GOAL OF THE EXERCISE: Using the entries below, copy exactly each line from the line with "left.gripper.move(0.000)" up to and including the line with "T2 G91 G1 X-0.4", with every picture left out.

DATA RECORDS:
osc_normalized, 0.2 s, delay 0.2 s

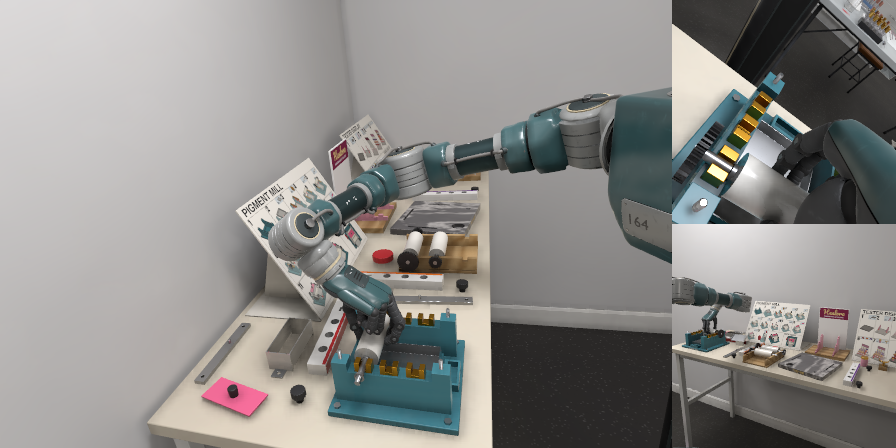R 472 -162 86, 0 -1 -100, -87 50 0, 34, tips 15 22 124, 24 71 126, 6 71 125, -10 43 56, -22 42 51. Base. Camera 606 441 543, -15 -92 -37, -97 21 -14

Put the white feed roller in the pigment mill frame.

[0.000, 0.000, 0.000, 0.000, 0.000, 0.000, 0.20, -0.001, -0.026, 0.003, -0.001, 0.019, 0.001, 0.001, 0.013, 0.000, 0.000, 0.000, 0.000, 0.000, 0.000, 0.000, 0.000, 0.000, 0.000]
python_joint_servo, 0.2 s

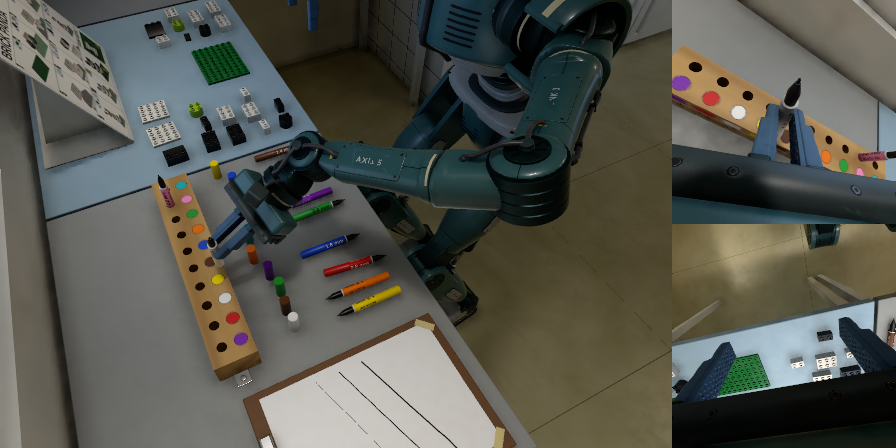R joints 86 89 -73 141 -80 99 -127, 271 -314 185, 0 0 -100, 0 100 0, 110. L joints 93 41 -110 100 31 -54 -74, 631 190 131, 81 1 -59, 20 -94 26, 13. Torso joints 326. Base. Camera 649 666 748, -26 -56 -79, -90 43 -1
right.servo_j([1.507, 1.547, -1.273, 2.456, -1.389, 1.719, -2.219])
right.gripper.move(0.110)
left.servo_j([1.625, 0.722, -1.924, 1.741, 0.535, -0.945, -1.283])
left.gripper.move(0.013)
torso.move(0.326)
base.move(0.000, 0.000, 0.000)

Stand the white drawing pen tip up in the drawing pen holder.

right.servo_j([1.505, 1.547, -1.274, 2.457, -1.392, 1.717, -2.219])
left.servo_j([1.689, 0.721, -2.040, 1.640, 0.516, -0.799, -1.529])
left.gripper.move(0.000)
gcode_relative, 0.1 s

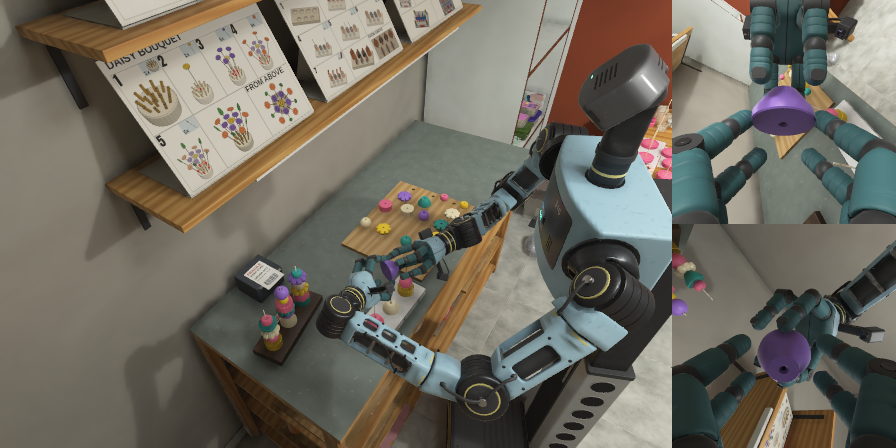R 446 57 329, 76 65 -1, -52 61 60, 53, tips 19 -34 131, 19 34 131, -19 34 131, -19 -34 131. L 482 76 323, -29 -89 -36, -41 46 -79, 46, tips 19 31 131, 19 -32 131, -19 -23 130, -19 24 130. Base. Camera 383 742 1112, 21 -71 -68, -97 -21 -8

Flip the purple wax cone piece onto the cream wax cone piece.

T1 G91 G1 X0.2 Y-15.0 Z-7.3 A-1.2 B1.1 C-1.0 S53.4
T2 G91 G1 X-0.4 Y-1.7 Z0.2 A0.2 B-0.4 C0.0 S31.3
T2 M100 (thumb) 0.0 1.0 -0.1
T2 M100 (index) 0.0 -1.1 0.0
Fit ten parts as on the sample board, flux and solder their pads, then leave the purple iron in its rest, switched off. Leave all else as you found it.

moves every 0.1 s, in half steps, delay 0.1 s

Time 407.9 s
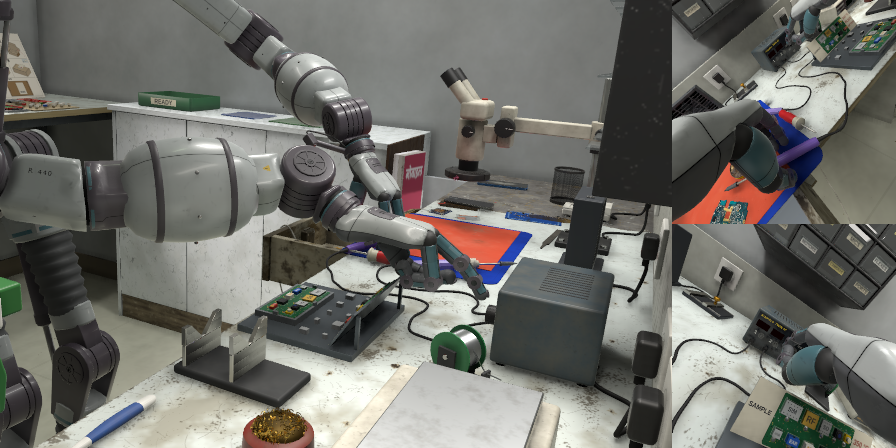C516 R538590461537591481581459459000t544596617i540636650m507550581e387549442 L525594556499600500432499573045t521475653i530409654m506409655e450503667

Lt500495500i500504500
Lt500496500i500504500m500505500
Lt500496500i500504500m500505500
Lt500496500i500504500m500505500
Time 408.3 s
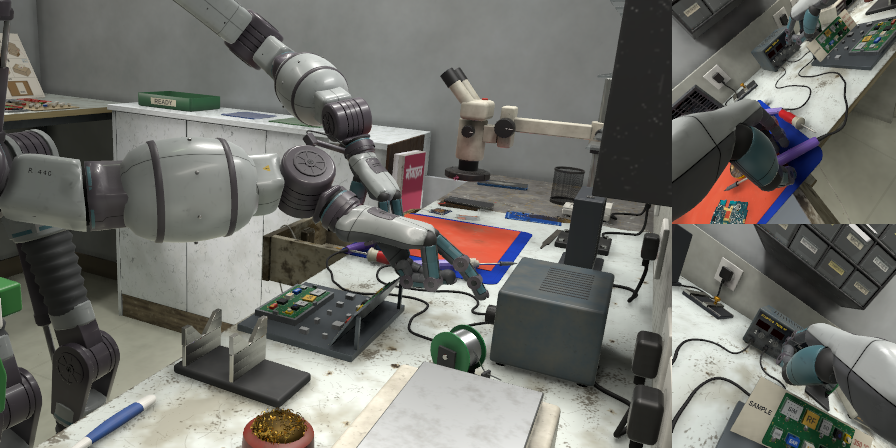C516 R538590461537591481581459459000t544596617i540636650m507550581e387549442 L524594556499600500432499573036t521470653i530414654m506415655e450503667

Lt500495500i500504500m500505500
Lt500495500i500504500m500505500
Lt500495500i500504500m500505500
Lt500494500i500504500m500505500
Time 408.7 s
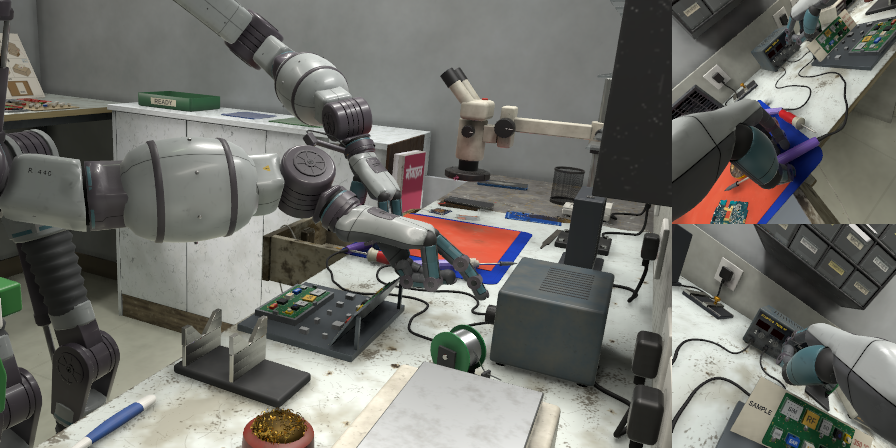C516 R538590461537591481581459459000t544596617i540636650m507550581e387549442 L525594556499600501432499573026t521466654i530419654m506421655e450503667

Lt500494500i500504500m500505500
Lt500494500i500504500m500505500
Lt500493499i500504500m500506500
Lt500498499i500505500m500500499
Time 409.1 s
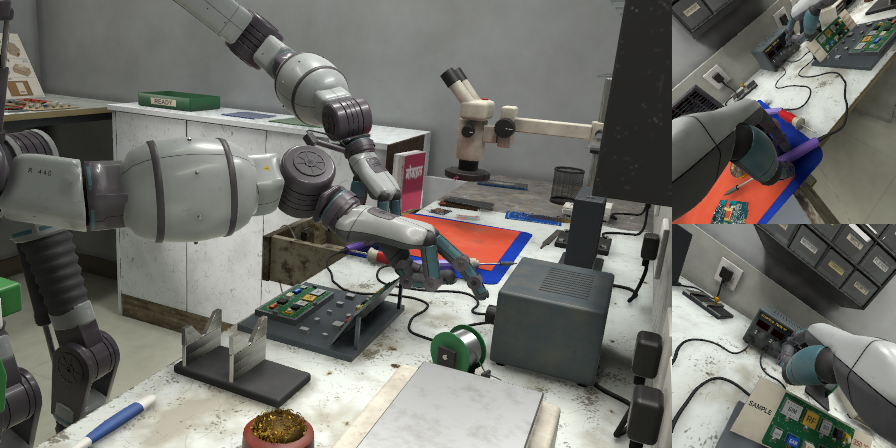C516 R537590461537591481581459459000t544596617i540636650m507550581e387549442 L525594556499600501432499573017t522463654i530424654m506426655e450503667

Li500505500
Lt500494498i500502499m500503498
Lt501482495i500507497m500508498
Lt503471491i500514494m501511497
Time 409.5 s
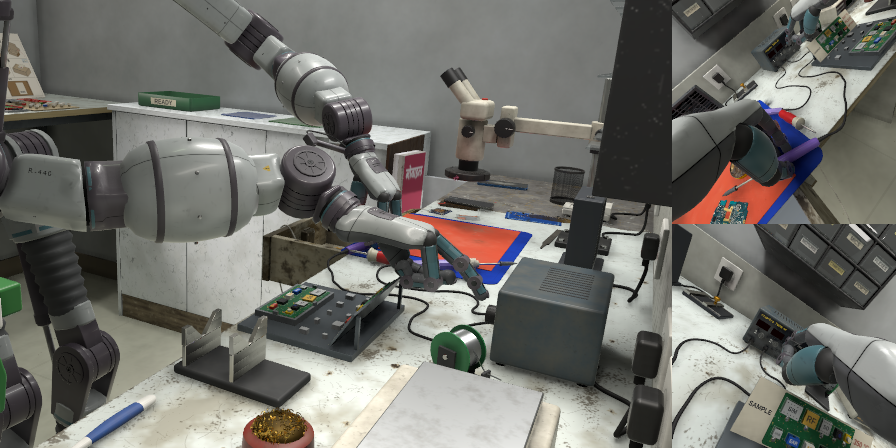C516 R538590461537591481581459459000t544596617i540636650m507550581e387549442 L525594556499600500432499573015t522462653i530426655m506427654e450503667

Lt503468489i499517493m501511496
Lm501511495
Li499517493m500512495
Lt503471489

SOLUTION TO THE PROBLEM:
left.gripper.move(0.000)
gcode_relative, 0.1 s

R 446 57 329, 76 65 -1, -52 61 60, 53, tips 19 -34 131, 19 34 131, -19 34 131, -19 -34 131. L 482 76 323, -29 -89 -36, -41 46 -79, 46, tips 19 31 131, 19 -32 131, -19 -23 130, -19 24 130. Base. Camera 383 742 1112, 21 -71 -68, -97 -21 -8

Flip the purple wax cone piece onto the cream wax cone piece.

T1 G91 G1 X0.2 Y-15.0 Z-7.3 A-1.2 B1.1 C-1.0 S53.4
T2 G91 G1 X-0.4 Y-1.7 Z0.2 A0.2 B-0.4 C0.0 S31.3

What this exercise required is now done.